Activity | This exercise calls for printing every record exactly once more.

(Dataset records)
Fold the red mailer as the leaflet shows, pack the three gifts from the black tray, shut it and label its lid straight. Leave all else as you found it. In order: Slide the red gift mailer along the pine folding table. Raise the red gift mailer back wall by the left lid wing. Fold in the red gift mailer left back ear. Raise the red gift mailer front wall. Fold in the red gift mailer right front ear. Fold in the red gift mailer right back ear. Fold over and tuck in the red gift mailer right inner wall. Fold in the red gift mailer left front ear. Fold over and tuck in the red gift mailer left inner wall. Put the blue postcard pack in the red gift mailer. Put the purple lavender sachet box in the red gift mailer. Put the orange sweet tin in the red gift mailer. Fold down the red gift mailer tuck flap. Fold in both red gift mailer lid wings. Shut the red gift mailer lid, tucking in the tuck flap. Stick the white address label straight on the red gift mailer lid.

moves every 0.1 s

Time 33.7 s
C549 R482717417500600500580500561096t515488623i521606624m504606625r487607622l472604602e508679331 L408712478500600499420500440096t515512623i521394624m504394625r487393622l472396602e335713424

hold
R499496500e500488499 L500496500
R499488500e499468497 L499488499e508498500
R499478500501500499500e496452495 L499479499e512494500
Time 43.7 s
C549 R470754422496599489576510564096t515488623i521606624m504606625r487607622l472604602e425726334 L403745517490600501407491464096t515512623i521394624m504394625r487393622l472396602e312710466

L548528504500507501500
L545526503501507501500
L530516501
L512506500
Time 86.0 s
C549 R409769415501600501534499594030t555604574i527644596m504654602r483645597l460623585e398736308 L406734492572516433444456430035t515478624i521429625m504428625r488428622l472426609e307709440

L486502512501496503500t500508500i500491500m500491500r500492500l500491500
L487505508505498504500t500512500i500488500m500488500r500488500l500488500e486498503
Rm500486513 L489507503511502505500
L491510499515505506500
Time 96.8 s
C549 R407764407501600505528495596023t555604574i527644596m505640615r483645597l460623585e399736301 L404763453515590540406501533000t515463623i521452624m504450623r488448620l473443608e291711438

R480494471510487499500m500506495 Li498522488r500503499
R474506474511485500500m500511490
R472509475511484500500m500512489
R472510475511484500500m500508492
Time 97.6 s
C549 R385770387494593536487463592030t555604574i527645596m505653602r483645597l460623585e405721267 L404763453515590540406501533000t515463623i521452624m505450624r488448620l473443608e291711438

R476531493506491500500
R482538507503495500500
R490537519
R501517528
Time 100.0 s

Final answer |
Fold the red mailer as the leaflet shows, pack the three gifts from the black tray, shut it and label its lid straight. Leave all else as you found it. In order: Slide the red gift mailer along the pine folding table. Raise the red gift mailer back wall by the left lid wing. Fold in the red gift mailer left back ear. Raise the red gift mailer front wall. Fold in the red gift mailer right front ear. Fold in the red gift mailer right back ear. Fold over and tuck in the red gift mailer right inner wall. Fold in the red gift mailer left front ear. Fold over and tuck in the red gift mailer left inner wall. Put the blue postcard pack in the red gift mailer. Put the purple lavender sachet box in the red gift mailer. Put the orange sweet tin in the red gift mailer. Fold down the red gift mailer tuck flap. Fold in both red gift mailer lid wings. Shut the red gift mailer lid, tucking in the tuck flap. Stick the white address label straight on the red gift mailer lid.

moves every 0.1 s

Time 33.7 s
C549 R482717417500600500580500561096t515488623i521606624m504606625r487607622l472604602e508679331 L408712478500600499420500440096t515512623i521394624m504394625r487393622l472396602e335713424

hold
R499496500e500488499 L500496500
R499488500e499468497 L499488499e508498500
R499478500501500499500e496452495 L499479499e512494500
Time 43.7 s
C549 R470754422496599489576510564096t515488623i521606624m504606625r487607622l472604602e425726334 L403745517490600501407491464096t515512623i521394624m504394625r487393622l472396602e312710466

L548528504500507501500
L545526503501507501500
L530516501
L512506500
Time 86.0 s
C549 R409769415501600501534499594030t555604574i527644596m504654602r483645597l460623585e398736308 L406734492572516433444456430035t515478624i521429625m504428625r488428622l472426609e307709440

L486502512501496503500t500508500i500491500m500491500r500492500l500491500
L487505508505498504500t500512500i500488500m500488500r500488500l500488500e486498503
Rm500486513 L489507503511502505500
L491510499515505506500
Time 96.8 s
C549 R407764407501600505528495596023t555604574i527644596m505640615r483645597l460623585e399736301 L404763453515590540406501533000t515463623i521452624m504450623r488448620l473443608e291711438

R480494471510487499500m500506495 Li498522488r500503499
R474506474511485500500m500511490
R472509475511484500500m500512489
R472510475511484500500m500508492
Time 97.6 s
C549 R385770387494593536487463592030t555604574i527645596m505653602r483645597l460623585e405721267 L404763453515590540406501533000t515463623i521452624m505450624r488448620l473443608e291711438

R476531493506491500500
R482538507503495500500
R490537519
R501517528
Time 100.0 s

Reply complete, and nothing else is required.